• Prison officers restraining inmate David Dungay in the moments before his death. (NITV)Source: NITV
A court has been told that the situation was “frantic” as questions focus on resuscitation efforts.
Douglas Smith

5 Mar 2019 - 5:30 PM  UPDATED 5 Mar 2019 - 5:30 PM

A doctor who was involved in resuscitating an Indigenous man who died in custody has told a NSW coronial inquest he had never performed CPR on a person before.

David Dungay died in Long Bay Prison Hospital on December 29, 2015, just weeks before he was due to be released.

Five correctional officers forcibly transferred him to a camera-monitored cell after Mr Dungay, a diabetic, refused to stop eating a packet of biscuits.

The 26-year-old screamed “I can’t breathe” a dozen times before he was injected with a powerful sedative.

When he became unresponsive, medical staff took over and unsuccessfully attempted to resuscitate him.

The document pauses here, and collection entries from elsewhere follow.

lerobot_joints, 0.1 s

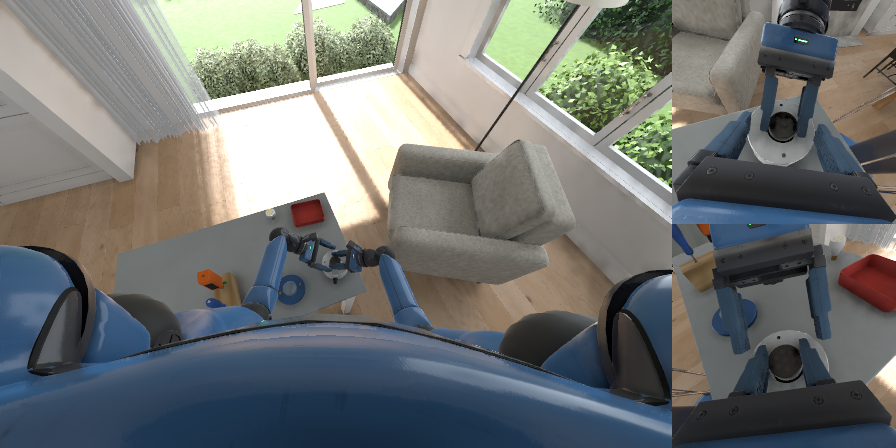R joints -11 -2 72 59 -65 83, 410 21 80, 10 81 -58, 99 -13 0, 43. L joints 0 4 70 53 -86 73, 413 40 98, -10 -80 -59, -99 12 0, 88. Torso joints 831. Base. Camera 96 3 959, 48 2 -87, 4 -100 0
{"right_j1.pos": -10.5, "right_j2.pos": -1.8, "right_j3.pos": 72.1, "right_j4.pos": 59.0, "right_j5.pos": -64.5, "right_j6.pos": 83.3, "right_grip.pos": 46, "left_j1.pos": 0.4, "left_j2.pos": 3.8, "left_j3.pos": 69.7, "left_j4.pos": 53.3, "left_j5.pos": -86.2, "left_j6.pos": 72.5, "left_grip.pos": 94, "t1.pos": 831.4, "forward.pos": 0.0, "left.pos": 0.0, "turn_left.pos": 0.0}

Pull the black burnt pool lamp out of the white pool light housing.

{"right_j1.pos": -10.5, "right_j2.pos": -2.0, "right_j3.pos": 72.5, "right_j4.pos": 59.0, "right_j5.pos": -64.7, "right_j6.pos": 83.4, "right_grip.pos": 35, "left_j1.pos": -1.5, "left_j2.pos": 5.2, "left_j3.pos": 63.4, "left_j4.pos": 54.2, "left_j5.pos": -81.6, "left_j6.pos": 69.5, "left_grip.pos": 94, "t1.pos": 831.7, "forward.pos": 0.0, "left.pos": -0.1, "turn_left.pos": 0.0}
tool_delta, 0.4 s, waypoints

A two-week inquest into the death began in July last year and ran behind schedule but resumed at the NSW Coroners Court in Sydney on Monday.

David Dungay inquest: Indigenous death in custody case resumes
The hearing into the death of 26-year-old Indigenous man David Dungay resumes after a six month break.

Trevor Ma, the psychiatric registrar on duty at the time of Dungay’s death in custody, described the situation as an “overwhelming experience”.

“If he would’ve cooperated with moving cell - that would have been an ideal outcome,” Dr Ma said.

Dr Ma told the inquest that he wished he “could’ve done better” and that “regrettably”, the delayed response to chest compressions on Mr Dungay minimised the effect of his resuscitation efforts.  

“It certainly wasn’t of a high standard,” he said about the CPR.

Mr Dungay's family members left court before a video of his death was shown, telling NITV that it was “distressing” and “felt like a knife in the heart.”

The video showed Mr Dungay being restrained by correctional officers, losing consciousness and going into cardiac arrest.

The footage also showed Dr Ma attempting to perform CPR on Mr Dungay with chest compressions while two registered nurses attempted to clear his airway.  

Dr Ma told the inquest that he had the most medical experience at the time of Mr Dungay’s death so he took charge.

“Mr Dungay was my patient, I feel like I had responsibility to lead the resuscitation,” he said.

“In hindsight, I clearly didn’t do that efficiently.”

“It was a pretty frantic situation.”

After he gave evidence on Tuesday, Dr Ma broke down in tears, prompting Coroner Derek Lee to call for a break in court proceedings.

Paul Sonntag, a nurse educator at Long Bay Hospital, told the court there was a “lack of assertiveness” by all medical staff involved.

“The CPR provided by the Justice Health Service was at a very poor standard,” he said.

David Dungay inquest: Medical team did 'our best' to revive him
The hearing into David Dungay’s death returned to court on Monday - more than six months after the initial hearing began.

Meanwhile at a budget estimates hearing, Corrective Services NSW Commissioner Peter Severin admitted just a few staff had recently begun physical training regarding the dangers of positional asphyxia.

"The physical training, where we actually take the staff through the physical aspects of the application of those techniques, has not commenced until very recently," Mr Severin told the legal affairs hearing.

Further quizzed on how many officers had received physical training, Mr Severin took the question on notice.

He said relevant officers had received some written advice concerning positional asphyxia "pretty much straight away" following Mr Dungay's death.

Greens MP and committee member David Shoebridge said the delay in providing adequate training suggests a "systematic failure" in the NSW prisons system.

"It's a matter of life and death and it hasn't been addressed," he said.